But usually, even though at the moment independent and minor party politicians are able to achieve, at best, only some measure of “keeping the bastards honest”, by alerting the community to abuses and to policies against the public interest, they are the most respected of Australia’s politicians.     

The problem with incompetents in politics is that they can do enormous damage across the whole spectrum of social and economic and environmental landscapes where they have scope to act.  But they not only cause lasting damage to people and communities.  They also weaken the political system in which they operate in two important ways, and this is particularly significant in representative democratic political systems. 

In the first place, they hinder and undermine the effective implementation of good policy, creating social division, waste of resources, lack of direction and confusion, stagnation and failed implementation, and lack of confidence in both government processes and the political system itself.  Secondly, they weaken the actual fabric of the democratic system, blurring the separation of powers, often politicizing the public sector and the legal system, and undermining important checks and balances designed to preserve fairness and accountability, especially where executive power is concerned.

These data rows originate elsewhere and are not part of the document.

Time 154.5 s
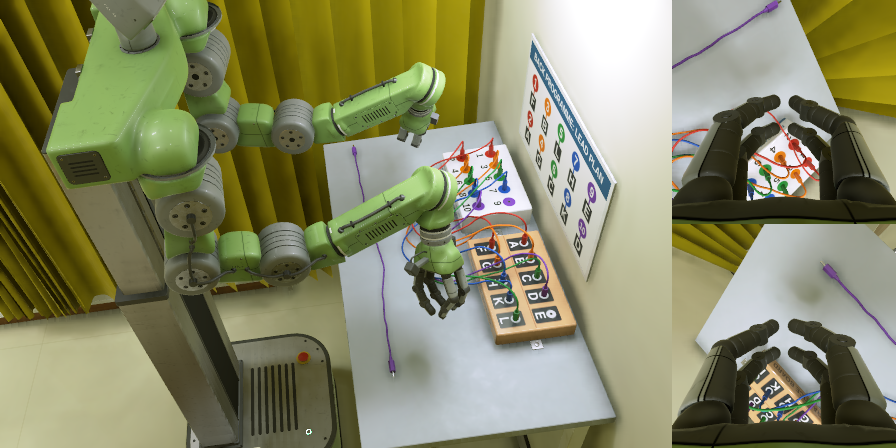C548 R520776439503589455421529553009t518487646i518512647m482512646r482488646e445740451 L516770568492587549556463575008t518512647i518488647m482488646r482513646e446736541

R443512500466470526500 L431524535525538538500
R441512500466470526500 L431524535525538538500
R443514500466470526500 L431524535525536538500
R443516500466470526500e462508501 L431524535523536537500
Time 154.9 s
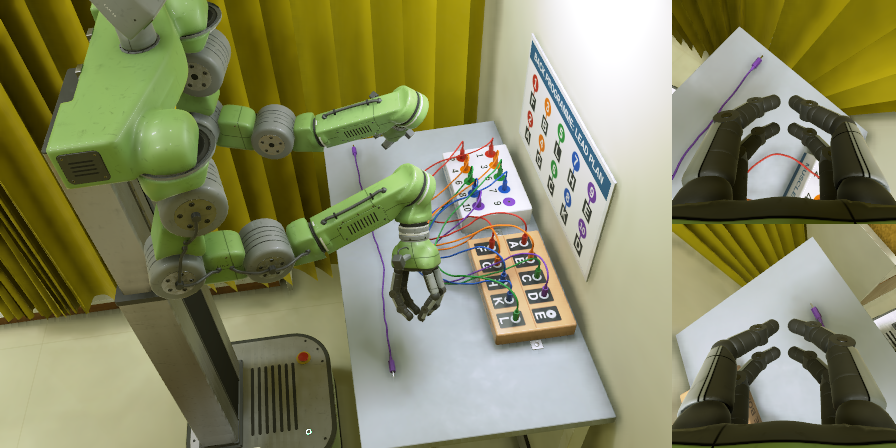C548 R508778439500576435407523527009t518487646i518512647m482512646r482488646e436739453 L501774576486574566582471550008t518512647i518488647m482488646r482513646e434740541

To be as fair as possible to Tasmanian politicians (should I be?), let me initially put this discussion in a much broader context.  Lately, there have been a number of references by different and diverse media columnists to the work of the great Irish poet, W.B.Yeats.  Not just random references, but references to one of his poems in particular, the poem with these lines:

“Things fall apart; the centre cannot hold;
Mere anarchy is loosed upon the world”

This is no coincidence, of course.  It reflects the times, as it did when Yeats wrote the poem, called “The Second Coming”, in 1921.  Things were pretty grim and bloody in Yeats’s native Ireland, postwar Europe was shattered, revolution and reaction were adding to the countless millions who had already been killed or ruined by one of the worst carnages in human history, and democratic gains, where they had been made since the mid-nineteenth century, were under extreme pressure, and soon to collapse in some places.

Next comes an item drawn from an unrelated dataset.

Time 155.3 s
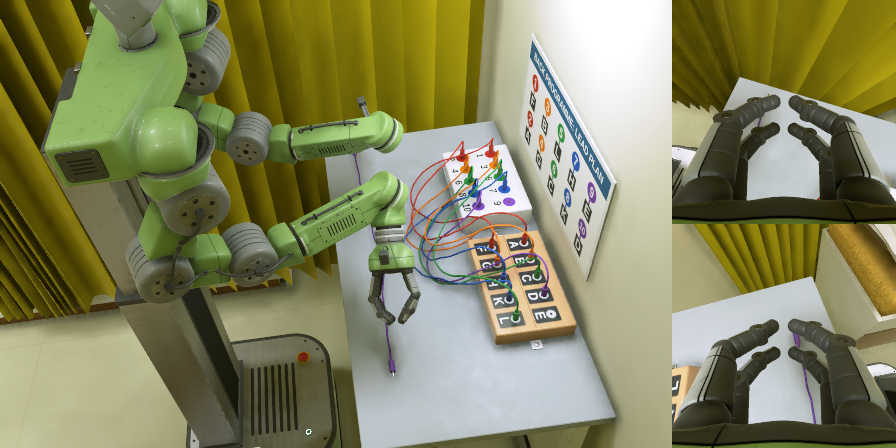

Fast forward to 2008 and it not too difficult to see why the editor of Griffith Review, Julianne Schultz, in her recent essay on “Terrorism”, would make deliberate reference to Yeats’s “classic denunciation” in her discussion, given extra poignancy through her description of how her brother’s opera (Andrew Schultz’s Going into Shadows) which actually incorporated Yeats’s lines in the performance, was playing in Brisbane on the night of September 11, 2001. 

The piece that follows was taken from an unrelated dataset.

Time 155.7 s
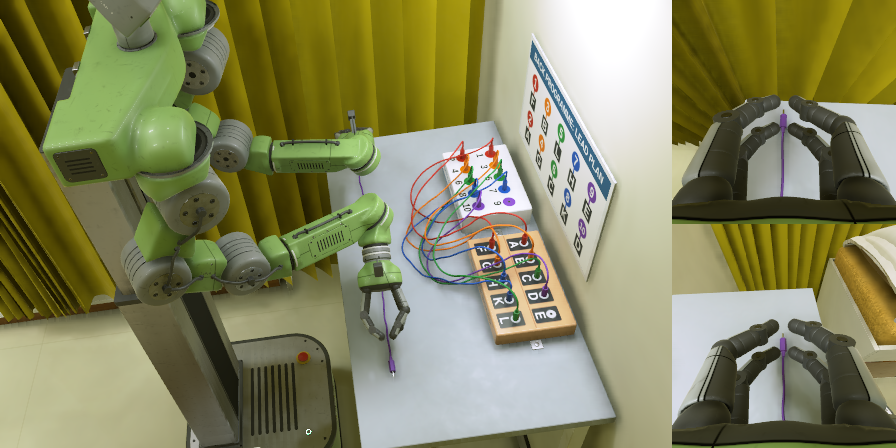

But it is American writer Rebecca Solnit’s reference to Yeats that really deserves attention.  Solnit, writing in the The Guardian earlier this year, said this:

“The centre cannot hold, and that’s the good news in the US these days. Quietly, doggedly, cities, regions, counties and states have refused to march to the Bush administration’s drum when it comes to climate change, the environment and the war… Anarchism in the contemporary sense of decentralized democracy is on the loose, and that’s the rest of the good news.  Globally, as the nation-state becomes increasingly less meaningful, people are withdrawing to shape and support more localized forms of power.”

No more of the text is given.